Recensioni di classe 26

Recensioni di classe al valido film di Nanni Moretti: Tre piani, al discutibile The Outpost sulla occupazione imperialista dell’Afghanistan, alla serie televisiva statunitense Euphoria – ricca di contraddizioni – alla serie Fleabag, decisamente sopravvalutata, e al pessimo film Lezioni di persiano.


Recensioni di classe 26

Tre piani di Nanni Moretti, drammatico, Italia 2021, al cinema 01 Distribution, voto: 7-; film indubbiamente ben realizzato, godibile, con dialoghi intelligenti e personaggi piuttosto realistici. Peccato che il film sia un po’ debole dal punto di vista dei contenuti sostanziali. I drammi, anche ben affrontati, riguardano sostanzialmente soltanto il piano etico immediato e naturale della famiglia. Mentre Tre piani non è in grado di dirci nulla di significativo sui piani etici più elevati del mondo economico e sociale e dei conflitti di classe.

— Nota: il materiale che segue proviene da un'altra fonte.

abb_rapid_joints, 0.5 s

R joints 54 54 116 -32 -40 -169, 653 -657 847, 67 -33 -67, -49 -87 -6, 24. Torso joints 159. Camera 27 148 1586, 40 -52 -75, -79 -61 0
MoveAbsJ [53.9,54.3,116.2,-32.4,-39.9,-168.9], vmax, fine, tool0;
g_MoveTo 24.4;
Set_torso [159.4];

The Outpost di Rod Lurie, drammatico, Usa 2019, voto 6+; per essere un film statunitense sull’occupazione imperialista dell’Afghanistan, basato su un fatto realmente accaduto, il film mantiene una sana attitudine realistica di fondo. Si comprende subito la completa inettitudine dei comandi statunitensi che inviano soldati a morire per difendere avamposti indifendibili. Inoltre emerge tutta la brutalità della guerra, per quanto il regista è naturalmente embedded e racconta esclusivamente la vicenda dal punto di vista fascistoide delle forze di occupazione a stelle e strisce

Euphoria è una serie televisiva statunitense creata e scritta da Sam Levinson e distribuita in Italia da Sky Atlantic in otto episodi e due special, voto: 6; la serie rappresenta in modo molto diretto e crudo la vita travagliata di un gruppo di adolescenti statunitensi. La serie affronta in maniera aperta le problematiche della droga e del sesso fra gli adolescenti, senza però un reale approfondimento dal punto di vista economico e sociale.

La serie prosegue con la crudezza che la contraddistingue. Inquadra bene, dal punto di vista psicologico, i personaggi, mettendone a nudo le debolezze. Denuncia il maschilismo e machismo quotidiano e le diverse forme di violenza che subiscono le donne. Ma mostra anche, in modo significativo, la volontà di riscatto dalla subalternità. Significativa anche la denuncia di come l’industria della pornografia tenda a naturalizzare la violenza nei confronti delle donne. Resta il dubbio che – mostrando tanti adolescenti così problematici e nessun caso realmente alternativo – si finisca, magari involontariamente, per normalizzare e naturalizzare questa situazione di disagio giovanile, talvolta, peraltro, anche molto accentuato.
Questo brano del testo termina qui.